O ângulo da frase
As coisas mais simples
João Ventura
Dizem que o poeta tem seis sentidos: “os sentidos, com os seus traços lineares,/ são cinco como os quatro elementos mais/ o éter dos alquimistas. À volta deles anda o sexto/ que nasce da ideia do homem/ de que falta sempre qualquer coisa para atingir/ a perfeição”. O poeta habita uma casa na Mexilhoeira Grande. No quintal do poeta há uma figueira onde ele colhe, ao amanhecer, "os figos de S. João, os primeiros, que se colhem/ com um gesto só, ficando inteiros na mão". Na biblioteca do poeta há um livro de D. H. Lawrence onde este aconselha que se parta “um figo/ em quatro pedaços, para o comer, depois de deitar fora/ a casca”.
Mas o poeta que conhece “múltiplas formas de comer um figo” vai mais longe do que Lawrence e pensa também na figueira. Primeiro, os figos - mas poderia ser “a mulher da fotografia avançando até ao fim do molhe”, ou um homem encostado "à porta do palheiro", ou ainda, e sempre, a presença obsessiva do mar, do litoral, ou mesmo a visão das "ruas cheias de gente" de uma cidade qualquer - as coisas mais simples, portanto, como matéria impura que o poeta recolhe dos dias que passam.

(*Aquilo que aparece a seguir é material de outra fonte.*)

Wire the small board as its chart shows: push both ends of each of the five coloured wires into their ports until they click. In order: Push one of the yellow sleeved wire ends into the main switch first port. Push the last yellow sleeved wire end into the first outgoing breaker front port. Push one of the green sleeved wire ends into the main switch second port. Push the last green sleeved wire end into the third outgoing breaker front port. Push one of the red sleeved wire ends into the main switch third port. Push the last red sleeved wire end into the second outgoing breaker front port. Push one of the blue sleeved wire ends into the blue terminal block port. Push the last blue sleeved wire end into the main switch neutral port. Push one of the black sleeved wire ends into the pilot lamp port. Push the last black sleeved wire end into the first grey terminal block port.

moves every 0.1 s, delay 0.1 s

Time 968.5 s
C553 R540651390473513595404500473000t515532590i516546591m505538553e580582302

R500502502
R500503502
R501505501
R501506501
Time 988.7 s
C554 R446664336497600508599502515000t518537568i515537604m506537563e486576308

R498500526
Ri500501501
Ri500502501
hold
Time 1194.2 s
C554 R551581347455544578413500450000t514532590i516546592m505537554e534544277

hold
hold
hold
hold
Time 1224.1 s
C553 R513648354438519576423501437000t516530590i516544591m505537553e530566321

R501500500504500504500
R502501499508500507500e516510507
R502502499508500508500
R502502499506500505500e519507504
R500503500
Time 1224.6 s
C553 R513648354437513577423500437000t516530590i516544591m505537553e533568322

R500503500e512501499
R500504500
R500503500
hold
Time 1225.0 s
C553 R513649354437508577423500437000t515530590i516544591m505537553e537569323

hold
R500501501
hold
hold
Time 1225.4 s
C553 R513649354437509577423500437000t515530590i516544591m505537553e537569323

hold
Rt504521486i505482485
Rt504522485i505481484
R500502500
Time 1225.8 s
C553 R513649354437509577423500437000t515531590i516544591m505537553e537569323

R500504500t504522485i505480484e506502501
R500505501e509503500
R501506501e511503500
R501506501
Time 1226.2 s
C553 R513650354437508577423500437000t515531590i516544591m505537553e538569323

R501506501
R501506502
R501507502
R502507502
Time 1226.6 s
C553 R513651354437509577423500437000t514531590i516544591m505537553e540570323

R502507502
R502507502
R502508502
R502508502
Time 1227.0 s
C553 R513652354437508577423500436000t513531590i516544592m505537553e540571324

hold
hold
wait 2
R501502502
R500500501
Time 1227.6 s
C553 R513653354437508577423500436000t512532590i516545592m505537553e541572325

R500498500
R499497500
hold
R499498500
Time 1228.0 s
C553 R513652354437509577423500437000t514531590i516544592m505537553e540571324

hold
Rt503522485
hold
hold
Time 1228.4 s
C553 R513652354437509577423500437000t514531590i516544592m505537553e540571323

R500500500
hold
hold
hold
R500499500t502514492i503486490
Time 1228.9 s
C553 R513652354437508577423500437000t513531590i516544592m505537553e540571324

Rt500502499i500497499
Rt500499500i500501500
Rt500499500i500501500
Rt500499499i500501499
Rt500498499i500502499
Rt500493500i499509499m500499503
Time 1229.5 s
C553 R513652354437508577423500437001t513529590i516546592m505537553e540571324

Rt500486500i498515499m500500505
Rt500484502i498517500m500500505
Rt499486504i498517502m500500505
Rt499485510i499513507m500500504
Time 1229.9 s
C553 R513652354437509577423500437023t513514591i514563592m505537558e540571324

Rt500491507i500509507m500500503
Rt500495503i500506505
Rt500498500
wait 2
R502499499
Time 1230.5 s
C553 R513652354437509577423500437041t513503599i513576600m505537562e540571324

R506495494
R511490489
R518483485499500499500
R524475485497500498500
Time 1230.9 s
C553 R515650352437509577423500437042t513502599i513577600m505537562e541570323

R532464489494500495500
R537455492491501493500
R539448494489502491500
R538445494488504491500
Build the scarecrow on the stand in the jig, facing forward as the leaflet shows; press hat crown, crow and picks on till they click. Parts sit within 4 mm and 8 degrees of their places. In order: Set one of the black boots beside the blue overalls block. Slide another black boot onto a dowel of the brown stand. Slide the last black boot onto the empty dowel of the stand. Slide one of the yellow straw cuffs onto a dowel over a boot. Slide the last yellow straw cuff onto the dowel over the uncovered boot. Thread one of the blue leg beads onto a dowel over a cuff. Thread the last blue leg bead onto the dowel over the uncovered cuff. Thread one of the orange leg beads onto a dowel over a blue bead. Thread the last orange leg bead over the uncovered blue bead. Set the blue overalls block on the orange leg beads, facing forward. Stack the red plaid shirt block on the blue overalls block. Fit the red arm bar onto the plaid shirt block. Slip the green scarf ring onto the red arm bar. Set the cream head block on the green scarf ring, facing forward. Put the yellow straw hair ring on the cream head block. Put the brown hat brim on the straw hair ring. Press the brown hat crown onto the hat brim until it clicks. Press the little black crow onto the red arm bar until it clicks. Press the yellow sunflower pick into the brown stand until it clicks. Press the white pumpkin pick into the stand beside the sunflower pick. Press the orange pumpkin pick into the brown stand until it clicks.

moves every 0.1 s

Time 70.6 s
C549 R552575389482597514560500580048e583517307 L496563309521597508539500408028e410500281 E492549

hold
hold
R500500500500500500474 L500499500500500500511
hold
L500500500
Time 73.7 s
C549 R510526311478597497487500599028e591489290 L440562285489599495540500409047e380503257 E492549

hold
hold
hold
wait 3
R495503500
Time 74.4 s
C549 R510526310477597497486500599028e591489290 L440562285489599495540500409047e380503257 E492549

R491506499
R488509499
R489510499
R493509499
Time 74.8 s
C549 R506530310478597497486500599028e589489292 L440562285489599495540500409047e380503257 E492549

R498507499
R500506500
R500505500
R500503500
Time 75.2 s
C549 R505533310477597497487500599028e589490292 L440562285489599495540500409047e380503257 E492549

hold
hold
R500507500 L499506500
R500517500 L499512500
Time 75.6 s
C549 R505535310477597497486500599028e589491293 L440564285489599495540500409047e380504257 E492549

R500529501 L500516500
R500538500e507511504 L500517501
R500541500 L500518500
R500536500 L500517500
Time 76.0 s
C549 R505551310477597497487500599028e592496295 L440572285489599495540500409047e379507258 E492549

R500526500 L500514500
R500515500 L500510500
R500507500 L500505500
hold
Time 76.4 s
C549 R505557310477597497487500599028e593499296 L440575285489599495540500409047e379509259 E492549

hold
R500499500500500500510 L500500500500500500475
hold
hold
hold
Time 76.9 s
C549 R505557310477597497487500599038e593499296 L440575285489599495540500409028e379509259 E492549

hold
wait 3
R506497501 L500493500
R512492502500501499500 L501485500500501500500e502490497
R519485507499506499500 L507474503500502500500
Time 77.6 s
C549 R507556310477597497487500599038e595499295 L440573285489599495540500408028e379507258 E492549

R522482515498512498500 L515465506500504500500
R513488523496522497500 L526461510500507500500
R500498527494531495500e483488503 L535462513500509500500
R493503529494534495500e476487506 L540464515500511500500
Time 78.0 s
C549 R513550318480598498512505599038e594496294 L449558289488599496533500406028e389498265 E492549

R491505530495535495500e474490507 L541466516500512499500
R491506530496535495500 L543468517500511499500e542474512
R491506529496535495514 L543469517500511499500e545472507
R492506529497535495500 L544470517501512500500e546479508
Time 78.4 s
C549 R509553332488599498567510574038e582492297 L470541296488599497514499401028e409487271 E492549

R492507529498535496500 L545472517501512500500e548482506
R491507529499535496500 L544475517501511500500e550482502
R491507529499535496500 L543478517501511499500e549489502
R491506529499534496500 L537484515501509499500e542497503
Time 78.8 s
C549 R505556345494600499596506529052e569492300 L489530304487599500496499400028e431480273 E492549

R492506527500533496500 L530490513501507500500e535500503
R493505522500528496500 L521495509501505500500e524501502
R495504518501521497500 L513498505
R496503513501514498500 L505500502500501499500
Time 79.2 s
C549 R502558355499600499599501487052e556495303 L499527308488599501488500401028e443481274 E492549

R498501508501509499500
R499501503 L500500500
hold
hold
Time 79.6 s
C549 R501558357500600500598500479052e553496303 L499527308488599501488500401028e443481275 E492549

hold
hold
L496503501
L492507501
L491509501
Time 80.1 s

Depois, “a árvore” que lhe “agarra a alma com os seus ramos ásperos” que o poeta afasta, "a mão transformada num prolongamento da figueira”. A mesma mão com que o poeta traça “o ângulo da frase”, que mostra as coisas mais simples, assim como o seu avesso, ou a sua transcendência, porque “o que é simples também pode ser o/ seu contrário”.
A mesma matéria impura que se estilhaça em “mil pedaços pelo chão” como um espelho quebrado da realidade que irrompe no poema, literal e figuradamente, inscrevendo um paradigma narrativo através do qual o prosaico invade o poético. Agora a mão do poeta afasta os ramos da figueira e atravessa a “fronteira de vida rasgada pelas coisas”. Dos mil pedaços em que o espelho partido reflecte as coisas mais simples, solta-se “um sopro metafísico” que empurra o poema ao encontro da sua substância mais profunda e o impede de ganhar “a ferrugem do tempo”. Na casa do poeta cresce o deslumbramento diante de coisas tão simples como os figos do quintal ou “a mulher da fotografia” - o quotidiano irrompendo furtivamente no poema para logo ser desfocado, transfigurado, através da alegoria, do devaneio.
“O tronco da figueira/ [é agora um] corpo de mulher nua; […] e o figo que o poeta tem na mão [fá-lo] sentir os seus seios macios”; há também a intertextualidade que o poeta convoca desde a sua biblioteca numa busca da essencialidade poética – D. H. Lawrence, Shelley, os poetas gregos. Há um trabalho sobre a história; há navegações errantes, partidas e chegadas, regressos, há um “conceito de paisagem” e uma “imagem da cidade por entre as ruas cheias de gente”.
Na casa da Mexilhoeira Grande, Nuno Júdice escreve um livro "à luz do apocalipse,/ as primeiras linhas do ocaso": descrições, narrações, personagens, memórias, odes, uma carta. O livro chama-se As coisas mais simples e foi escrito com os cinco sentidos mais um, aquele que só os verdadeiros poetas têm. Na curva da noite, arrumo as páginas do livro que o poeta escreveu. “Limito-me a deixar tudo no seu lugar" - a figueira, a fotografia, a biblioteca do poeta - "como se nunca aqui tivesse entrado, e volto a sair,/ pela abertura redonda, para a grande praia do poema” onde tudo recomeça.